The doubling of Bitcoin’s price in 2019 means that many investors may be wondering whether to buy it. A significant problem with the virtual currency, however, is that its price is dependent upon investor sentiment rather than data. This means that it is not possible for an investor to deduce whether it offers good value for money at a specific time.
By contrast, there are a number of FTSE 100 shares that appear to be trading on low valuations at the present time. Here are two prime examples that could outperform Bitcoin over the long run, thereby improving your chances of making a million.
Generic medicines specialist Hikma (LSE: HIK) recently reported an encouraging set of half-year results. They showed a rise in revenue of 7%, as well as an increase in core operating profit of 15%, when compared to the same half of the prior year.

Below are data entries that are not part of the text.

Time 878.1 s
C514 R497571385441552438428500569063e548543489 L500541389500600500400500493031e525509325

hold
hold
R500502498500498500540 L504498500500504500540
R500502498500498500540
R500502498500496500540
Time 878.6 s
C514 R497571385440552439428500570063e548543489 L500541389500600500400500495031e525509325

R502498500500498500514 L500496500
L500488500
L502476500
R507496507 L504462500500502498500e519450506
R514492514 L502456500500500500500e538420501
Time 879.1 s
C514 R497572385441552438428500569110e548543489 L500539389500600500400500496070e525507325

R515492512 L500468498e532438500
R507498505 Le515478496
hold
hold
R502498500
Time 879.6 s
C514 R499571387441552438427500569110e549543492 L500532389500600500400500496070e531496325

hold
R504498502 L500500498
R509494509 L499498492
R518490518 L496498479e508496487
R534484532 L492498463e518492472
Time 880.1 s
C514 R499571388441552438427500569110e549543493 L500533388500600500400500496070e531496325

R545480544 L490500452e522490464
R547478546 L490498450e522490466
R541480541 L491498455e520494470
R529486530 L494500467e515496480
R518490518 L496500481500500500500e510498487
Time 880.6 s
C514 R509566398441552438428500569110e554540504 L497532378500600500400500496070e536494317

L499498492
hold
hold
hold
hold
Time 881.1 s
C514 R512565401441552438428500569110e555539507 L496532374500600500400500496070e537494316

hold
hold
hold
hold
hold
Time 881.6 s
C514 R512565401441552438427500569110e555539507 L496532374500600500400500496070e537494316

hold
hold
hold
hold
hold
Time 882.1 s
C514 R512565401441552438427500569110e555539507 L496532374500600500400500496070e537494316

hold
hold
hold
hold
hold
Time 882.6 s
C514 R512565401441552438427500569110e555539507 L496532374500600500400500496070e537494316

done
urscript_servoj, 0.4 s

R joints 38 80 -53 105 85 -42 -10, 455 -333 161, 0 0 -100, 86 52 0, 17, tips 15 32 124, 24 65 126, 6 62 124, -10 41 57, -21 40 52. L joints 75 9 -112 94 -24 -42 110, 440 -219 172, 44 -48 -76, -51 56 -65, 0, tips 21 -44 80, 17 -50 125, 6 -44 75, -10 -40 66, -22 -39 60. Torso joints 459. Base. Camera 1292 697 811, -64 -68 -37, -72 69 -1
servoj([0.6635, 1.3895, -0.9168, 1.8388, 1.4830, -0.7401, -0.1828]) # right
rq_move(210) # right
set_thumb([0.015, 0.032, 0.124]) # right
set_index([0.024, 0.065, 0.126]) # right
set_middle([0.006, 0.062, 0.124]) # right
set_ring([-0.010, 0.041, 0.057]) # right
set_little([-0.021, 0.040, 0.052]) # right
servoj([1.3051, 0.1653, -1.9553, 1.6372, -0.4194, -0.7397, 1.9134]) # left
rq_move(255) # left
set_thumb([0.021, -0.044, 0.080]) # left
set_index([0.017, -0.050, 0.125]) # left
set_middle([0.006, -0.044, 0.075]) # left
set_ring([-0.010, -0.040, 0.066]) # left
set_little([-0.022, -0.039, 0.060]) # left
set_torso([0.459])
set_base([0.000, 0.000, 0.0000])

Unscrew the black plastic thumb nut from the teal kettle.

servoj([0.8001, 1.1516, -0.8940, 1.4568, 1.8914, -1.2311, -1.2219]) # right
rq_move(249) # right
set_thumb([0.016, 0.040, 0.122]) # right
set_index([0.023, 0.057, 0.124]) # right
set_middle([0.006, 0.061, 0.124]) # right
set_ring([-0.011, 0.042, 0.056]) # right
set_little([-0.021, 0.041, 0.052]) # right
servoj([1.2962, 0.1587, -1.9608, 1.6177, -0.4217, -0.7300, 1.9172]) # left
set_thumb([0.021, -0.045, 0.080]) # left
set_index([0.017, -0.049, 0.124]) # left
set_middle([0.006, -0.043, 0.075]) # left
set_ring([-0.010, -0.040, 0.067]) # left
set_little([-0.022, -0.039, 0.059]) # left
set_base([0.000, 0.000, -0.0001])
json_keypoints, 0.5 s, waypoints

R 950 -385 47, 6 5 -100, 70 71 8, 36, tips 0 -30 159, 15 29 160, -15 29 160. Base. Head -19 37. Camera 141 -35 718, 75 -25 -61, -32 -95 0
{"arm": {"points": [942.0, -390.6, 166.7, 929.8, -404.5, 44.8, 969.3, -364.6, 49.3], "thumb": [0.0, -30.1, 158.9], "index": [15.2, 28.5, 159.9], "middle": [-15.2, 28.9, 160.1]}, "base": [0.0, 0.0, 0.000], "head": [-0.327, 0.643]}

The company continues to invest in its pipeline, increasing its investment in R&D during the period. This could strengthen its market position, and lead to improving financial performance.
Looking ahead, Hikma is expected to post a rise in its bottom line of 3% this year, with growth of 6% forecast for next year. Since it trades on a price-to-earnings (P/E) ratio of 17, it seems to lack a margin of safety at the present time. However, with demand for its products across a variety of markets likely to increase rapidly over the long run, it could be worthy of a premium valuation when compared to its FTSE 100 peers.
Therefore, now could be a good time to buy a slice of the business. Its relatively low correlation with the wider economy may mean that it offers resilient growth during an uncertain macroeconomic and political period.
Another FTSE 100 share that could offer long-term growth potential is aerospace and defence company Rolls-Royce (LSE: RR). Its share price performance has been somewhat disappointing over recent months.
A key reason for this has been its disappointing updates. For example, its most recent trading update highlighted that it expects its financial performance for the full year to be towards the lower end of previous guidance. This is owing to the cost implications of issues faced within its civil aerospace division, where issues regarding its Trent 1000 engines are ongoing.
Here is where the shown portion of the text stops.